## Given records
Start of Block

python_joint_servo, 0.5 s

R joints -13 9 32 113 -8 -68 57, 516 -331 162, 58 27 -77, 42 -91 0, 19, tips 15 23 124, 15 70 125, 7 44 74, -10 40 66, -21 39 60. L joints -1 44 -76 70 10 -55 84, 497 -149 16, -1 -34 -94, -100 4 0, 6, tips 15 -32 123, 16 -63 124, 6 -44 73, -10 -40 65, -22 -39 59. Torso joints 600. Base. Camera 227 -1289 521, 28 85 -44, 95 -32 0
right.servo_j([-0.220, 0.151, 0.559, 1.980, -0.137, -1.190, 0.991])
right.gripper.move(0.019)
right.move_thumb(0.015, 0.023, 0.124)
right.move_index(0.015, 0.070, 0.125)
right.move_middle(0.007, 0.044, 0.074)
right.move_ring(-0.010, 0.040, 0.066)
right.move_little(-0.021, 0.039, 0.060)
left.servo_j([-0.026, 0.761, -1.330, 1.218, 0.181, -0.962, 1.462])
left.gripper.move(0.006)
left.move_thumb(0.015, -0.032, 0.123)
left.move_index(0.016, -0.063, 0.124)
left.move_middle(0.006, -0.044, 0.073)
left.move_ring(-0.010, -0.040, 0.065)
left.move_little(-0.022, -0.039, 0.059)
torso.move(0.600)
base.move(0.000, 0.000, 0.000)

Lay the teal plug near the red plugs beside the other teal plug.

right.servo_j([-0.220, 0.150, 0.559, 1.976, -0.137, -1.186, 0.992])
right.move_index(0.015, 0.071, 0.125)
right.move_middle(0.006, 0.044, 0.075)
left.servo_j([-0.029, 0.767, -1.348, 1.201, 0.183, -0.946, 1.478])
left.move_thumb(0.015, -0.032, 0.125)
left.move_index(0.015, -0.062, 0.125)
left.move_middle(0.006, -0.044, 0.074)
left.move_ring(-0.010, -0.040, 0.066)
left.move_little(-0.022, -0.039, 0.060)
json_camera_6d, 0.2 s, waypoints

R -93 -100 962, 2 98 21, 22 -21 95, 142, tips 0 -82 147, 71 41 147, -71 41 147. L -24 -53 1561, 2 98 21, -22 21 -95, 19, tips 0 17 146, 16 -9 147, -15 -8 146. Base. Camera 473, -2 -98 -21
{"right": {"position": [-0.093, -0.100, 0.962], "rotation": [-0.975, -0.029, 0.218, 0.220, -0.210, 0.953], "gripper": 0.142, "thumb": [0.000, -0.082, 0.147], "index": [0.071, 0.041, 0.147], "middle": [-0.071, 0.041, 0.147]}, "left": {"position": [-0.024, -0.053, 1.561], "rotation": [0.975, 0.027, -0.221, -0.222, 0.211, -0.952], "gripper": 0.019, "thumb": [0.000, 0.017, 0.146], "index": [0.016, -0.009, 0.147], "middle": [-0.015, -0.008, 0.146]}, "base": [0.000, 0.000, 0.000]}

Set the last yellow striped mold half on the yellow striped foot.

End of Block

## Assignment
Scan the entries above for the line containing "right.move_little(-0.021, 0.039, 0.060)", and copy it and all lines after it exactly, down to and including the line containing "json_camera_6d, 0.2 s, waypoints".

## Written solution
right.move_little(-0.021, 0.039, 0.060)
left.servo_j([-0.026, 0.761, -1.330, 1.218, 0.181, -0.962, 1.462])
left.gripper.move(0.006)
left.move_thumb(0.015, -0.032, 0.123)
left.move_index(0.016, -0.063, 0.124)
left.move_middle(0.006, -0.044, 0.073)
left.move_ring(-0.010, -0.040, 0.065)
left.move_little(-0.022, -0.039, 0.059)
torso.move(0.600)
base.move(0.000, 0.000, 0.000)

Lay the teal plug near the red plugs beside the other teal plug.

right.servo_j([-0.220, 0.150, 0.559, 1.976, -0.137, -1.186, 0.992])
right.move_index(0.015, 0.071, 0.125)
right.move_middle(0.006, 0.044, 0.075)
left.servo_j([-0.029, 0.767, -1.348, 1.201, 0.183, -0.946, 1.478])
left.move_thumb(0.015, -0.032, 0.125)
left.move_index(0.015, -0.062, 0.125)
left.move_middle(0.006, -0.044, 0.074)
left.move_ring(-0.010, -0.040, 0.066)
left.move_little(-0.022, -0.039, 0.060)
json_camera_6d, 0.2 s, waypoints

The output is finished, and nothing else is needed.